Title of project
Harnessing Endogenous Retrovirus-Based Immunotherapy for Metabolic Syndrome Treatment (Treatment HERO)
Abstract
The project proposes that targeting endogenous retroviruses (ERVs) through immunotherapy may provide a novel therapeutic strategy to limit the progression of Type 2 Diabetes (T2D) by reducing cellular senescence. T2D, a late-stage manifestation of Metabolic Syndrome (MetS), is driven by chronic insulin resistance, low-grade inflammation, and progressive β-cell dysfunction. While current interventions can often alleviate early symptoms, they require lifelong use and fail to halt advanced T2D due to progressive β-cell dysfunction, highlighting the need for more effective, mechanism-based strategies. ERVs, remnants of ancient viral infections, are reactivated under cellular stress, and drive inflammation and cellular senescence in metabolically active tissues, thereby driving metabolic dysfunction.
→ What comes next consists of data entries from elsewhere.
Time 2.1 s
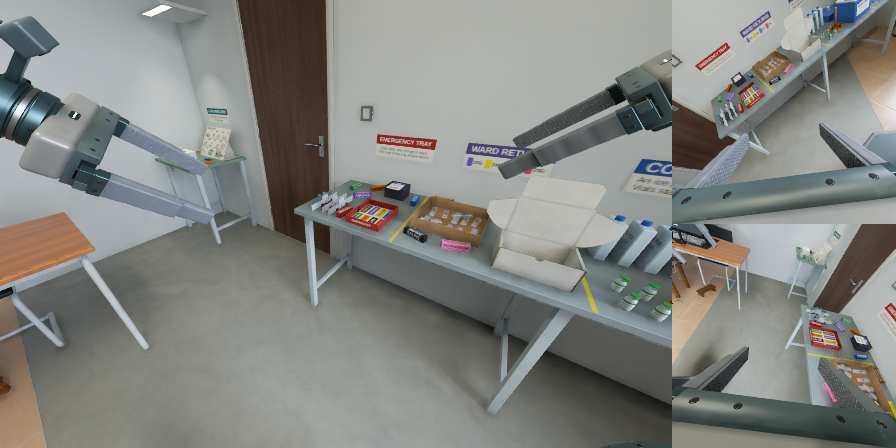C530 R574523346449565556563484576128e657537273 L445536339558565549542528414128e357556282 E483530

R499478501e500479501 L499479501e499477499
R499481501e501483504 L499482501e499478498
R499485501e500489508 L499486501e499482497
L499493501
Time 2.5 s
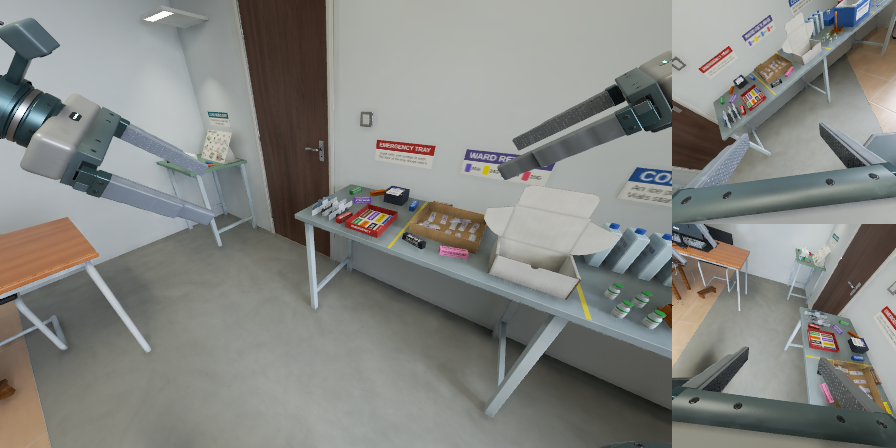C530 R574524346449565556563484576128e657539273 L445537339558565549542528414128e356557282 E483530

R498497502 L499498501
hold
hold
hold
As HERV-K family and its murine orthologues, Intracisternal-A-Particles related Envelope (IAPE), mouse mammary tumor virus (MMTV), and murine leukemia virus (MLV), are key contributors in senescence, they make interesting targets in the treatment of metabolic dysfunction. This project will develop optimized viral vector-based immunotherapies targeting murine ERVs, specifically IAPE and MMTV, engineered with novel mutations in the envelope´s immunosuppressive domain (ISD) to break immune tolerance. In vitro studies will assess the immunotherapies’ inflammatory potential; in vivo models will evaluate effects on T cell activation, insulin resistance, glucose metabolism, and weight gain under a novel fast-food mimicking diet (FFMD) that together with isothermal housing conditions triggers T2D and hepatic steatohepatitis in mice. Mechanistic insights will be further explored via immune cell depletion experiments, transcriptomics, metabolic immunogenic profiling, and cellular energetics, with inclusion of comparative human tissue datasets. The project will validate the robustness of ERV immunotherapies in T2D animals, ultimately aiming to justify appropriately targeted interventions to treat T2D in humans.